For the analogous case of the ``SubmissionFileValidator``:

.. code:: python

    from hepdata_validator.submission_file_validator import SubmissionFileValidator
    import yaml
    submission_file_path = 'submission.yaml'

    # convert a generator returned by yaml.safe_load_all into a list
    docs = list(yaml.safe_load_all(open(submission_file_path, 'r')))

    submission_file_validator = SubmissionFileValidator()
    is_valid_submission_file = submission_file_validator.validate(file_path=submission_file_path, data=docs)
    submission_file_validator.print_errors(submission_file_path)


Schema Versions
---------------

When considering **native HEPData JSON schemas**, there are multiple `versions
<https://github.com/HEPData/hepdata-validator/tree/main/hepdata_validator/schemas>`_.
In most cases you should use the **latest** version (the default). If you need to use a different version,
you can pass a keyword argument ``schema_version`` when initialising the validator:

.. code:: python

    submission_file_validator = SubmissionFileValidator(schema_version='0.1.0')
    data_file_validator = DataFileValidator(schema_version='0.1.0')


Remote Schemas
--------------

When using **remotely defined schemas**, versions depend on the organization providing those schemas,
and it is their responsibility to offer a way of keeping track of different schema versions.

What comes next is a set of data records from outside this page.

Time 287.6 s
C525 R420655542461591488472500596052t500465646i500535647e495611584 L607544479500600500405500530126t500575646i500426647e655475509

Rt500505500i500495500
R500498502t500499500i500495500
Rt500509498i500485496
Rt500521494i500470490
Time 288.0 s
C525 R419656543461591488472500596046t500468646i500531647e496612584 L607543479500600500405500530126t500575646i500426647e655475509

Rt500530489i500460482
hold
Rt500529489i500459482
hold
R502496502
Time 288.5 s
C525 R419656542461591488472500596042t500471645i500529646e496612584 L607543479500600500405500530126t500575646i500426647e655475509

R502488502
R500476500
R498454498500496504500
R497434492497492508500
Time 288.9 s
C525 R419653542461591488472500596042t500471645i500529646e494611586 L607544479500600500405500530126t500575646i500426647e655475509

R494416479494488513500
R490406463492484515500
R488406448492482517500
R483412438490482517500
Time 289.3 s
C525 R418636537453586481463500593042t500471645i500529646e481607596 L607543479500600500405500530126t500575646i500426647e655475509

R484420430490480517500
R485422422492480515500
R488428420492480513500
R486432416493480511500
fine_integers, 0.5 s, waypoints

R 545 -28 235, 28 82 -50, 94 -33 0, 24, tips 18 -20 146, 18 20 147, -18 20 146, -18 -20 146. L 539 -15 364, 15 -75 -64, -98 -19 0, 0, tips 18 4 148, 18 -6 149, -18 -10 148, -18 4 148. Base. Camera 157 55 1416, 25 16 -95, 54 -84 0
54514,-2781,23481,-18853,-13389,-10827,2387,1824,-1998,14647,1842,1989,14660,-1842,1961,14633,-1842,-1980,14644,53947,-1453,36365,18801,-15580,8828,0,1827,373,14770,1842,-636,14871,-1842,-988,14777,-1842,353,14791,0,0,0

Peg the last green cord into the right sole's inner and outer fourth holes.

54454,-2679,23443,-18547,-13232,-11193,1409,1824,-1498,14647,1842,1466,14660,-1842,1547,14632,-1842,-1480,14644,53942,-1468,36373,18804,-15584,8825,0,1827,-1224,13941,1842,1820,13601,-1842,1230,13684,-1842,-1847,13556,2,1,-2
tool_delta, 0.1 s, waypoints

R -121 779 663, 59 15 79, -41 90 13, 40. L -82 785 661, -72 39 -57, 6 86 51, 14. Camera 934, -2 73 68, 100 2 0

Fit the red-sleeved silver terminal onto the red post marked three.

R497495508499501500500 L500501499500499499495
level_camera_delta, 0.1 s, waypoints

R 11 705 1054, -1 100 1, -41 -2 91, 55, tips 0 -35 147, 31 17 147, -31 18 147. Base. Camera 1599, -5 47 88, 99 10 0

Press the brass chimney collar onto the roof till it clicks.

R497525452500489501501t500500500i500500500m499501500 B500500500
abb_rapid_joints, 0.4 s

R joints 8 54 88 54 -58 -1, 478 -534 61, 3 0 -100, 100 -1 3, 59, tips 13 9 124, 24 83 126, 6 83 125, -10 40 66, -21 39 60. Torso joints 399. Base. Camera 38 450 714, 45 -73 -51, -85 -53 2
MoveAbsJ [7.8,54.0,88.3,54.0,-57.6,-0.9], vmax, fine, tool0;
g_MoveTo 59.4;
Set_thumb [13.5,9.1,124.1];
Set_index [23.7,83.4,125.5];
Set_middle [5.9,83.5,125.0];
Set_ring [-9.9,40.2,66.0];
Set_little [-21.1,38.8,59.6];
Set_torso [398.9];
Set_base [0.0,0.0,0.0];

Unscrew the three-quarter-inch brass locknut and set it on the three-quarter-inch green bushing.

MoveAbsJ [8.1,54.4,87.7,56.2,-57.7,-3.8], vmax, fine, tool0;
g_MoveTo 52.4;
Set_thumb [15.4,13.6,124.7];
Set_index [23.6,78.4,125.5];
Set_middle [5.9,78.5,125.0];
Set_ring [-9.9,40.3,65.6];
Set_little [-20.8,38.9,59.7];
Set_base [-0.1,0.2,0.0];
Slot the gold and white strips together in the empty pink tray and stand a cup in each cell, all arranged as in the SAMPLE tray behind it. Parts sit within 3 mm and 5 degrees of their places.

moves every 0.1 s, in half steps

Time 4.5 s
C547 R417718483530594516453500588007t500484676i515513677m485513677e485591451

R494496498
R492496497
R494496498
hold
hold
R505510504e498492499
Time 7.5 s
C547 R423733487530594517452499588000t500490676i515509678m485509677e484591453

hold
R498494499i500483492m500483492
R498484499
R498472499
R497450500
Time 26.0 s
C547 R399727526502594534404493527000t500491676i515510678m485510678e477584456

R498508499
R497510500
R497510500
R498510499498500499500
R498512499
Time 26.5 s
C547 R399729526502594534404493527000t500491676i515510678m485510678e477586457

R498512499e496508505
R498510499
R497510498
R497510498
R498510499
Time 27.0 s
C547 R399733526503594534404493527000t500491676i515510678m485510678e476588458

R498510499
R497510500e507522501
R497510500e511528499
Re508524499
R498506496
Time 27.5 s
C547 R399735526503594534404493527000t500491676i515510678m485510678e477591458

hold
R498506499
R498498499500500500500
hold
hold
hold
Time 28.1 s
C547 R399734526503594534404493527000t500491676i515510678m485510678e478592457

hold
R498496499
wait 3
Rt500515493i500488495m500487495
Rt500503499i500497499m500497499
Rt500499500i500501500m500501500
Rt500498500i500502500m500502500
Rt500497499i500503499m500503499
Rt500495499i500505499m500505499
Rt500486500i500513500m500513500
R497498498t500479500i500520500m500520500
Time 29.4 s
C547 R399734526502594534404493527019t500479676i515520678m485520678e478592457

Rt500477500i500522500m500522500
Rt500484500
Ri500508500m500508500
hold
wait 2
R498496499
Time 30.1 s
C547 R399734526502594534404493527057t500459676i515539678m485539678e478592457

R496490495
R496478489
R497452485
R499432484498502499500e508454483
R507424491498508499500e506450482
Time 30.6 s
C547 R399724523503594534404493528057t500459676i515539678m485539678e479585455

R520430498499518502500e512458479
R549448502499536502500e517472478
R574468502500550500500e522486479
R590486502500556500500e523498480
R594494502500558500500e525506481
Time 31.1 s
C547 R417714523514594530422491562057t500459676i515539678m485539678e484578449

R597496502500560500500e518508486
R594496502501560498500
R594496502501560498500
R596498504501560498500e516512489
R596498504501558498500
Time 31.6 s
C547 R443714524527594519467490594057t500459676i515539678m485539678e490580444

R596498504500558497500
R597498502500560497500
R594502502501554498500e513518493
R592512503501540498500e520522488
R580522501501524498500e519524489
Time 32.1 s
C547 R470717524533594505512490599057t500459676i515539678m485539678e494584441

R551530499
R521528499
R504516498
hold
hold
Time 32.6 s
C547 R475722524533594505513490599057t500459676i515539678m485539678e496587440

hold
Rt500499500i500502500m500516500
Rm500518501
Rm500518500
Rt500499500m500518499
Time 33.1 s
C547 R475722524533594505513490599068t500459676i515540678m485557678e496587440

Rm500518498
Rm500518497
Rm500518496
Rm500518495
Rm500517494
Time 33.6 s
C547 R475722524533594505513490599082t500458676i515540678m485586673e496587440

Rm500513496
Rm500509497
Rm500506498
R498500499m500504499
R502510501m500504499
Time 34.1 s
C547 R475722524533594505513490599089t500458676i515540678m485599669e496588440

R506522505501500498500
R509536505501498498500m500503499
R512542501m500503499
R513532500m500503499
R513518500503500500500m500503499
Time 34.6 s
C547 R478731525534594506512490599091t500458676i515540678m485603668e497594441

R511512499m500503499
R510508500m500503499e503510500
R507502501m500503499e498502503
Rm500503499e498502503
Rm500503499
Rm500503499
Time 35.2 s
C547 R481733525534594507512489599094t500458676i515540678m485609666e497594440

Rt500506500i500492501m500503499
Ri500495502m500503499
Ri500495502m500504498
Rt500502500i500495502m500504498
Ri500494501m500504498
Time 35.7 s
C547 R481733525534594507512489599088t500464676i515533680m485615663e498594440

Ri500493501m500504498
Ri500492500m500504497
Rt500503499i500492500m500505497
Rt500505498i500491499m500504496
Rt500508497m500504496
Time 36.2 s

The ``JsonSchemaResolver`` object resolves ``$ref`` in the JSON schema. The ``HTTPSchemaDownloader`` object retrieves
schemas from a remote location, and optionally saves them in the local file system, following the structure:
``schemas_remote/<org>/<project>/<version>/<schema_name>``. An example may be:

.. code:: python

    from hepdata_validator.data_file_validator import DataFileValidator
    data_validator = DataFileValidator()

    # Split remote schema path and schema name
    schema_path = 'https://scikit-hep.org/pyhf/schemas/1.0.0/'
    schema_name = 'workspace.json'

    # Create JsonSchemaResolver object to resolve $ref in JSON schema
    from hepdata_validator.schema_resolver import JsonSchemaResolver
    pyhf_resolver = JsonSchemaResolver(schema_path)

    # Create HTTPSchemaDownloader object to validate against remote schema
    from hepdata_validator.schema_downloader import HTTPSchemaDownloader
    pyhf_downloader = HTTPSchemaDownloader(pyhf_resolver, schema_path)

    # Retrieve and save the remote schema in the local path
    pyhf_type = pyhf_downloader.get_schema_type(schema_name)
    pyhf_spec = pyhf_downloader.get_schema_spec(schema_name)
    pyhf_downloader.save_locally(schema_name, pyhf_spec)

    # Load the custom schema as a custom type
    import os
    pyhf_path = os.path.join(pyhf_downloader.schemas_path, schema_name)
    data_validator.load_custom_schema(pyhf_type, pyhf_path)

    # Validate a specific schema instance
    data_validator.validate(file_path='pyhf_workspace.json', file_type=pyhf_type)


The native HEPData JSON schema are provided as part of the ``hepdata-validator`` package and it is not necessary to
download them. However, in principle, for testing purposes, note that the same mechanism above could be used with:

.. code:: python

    schema_path = 'https://hepdata.net/submission/schemas/1.1.1/'
    schema_name = 'data_schema.json'

and passing a HEPData YAML data file as the ``file_path`` argument of the ``validate`` method.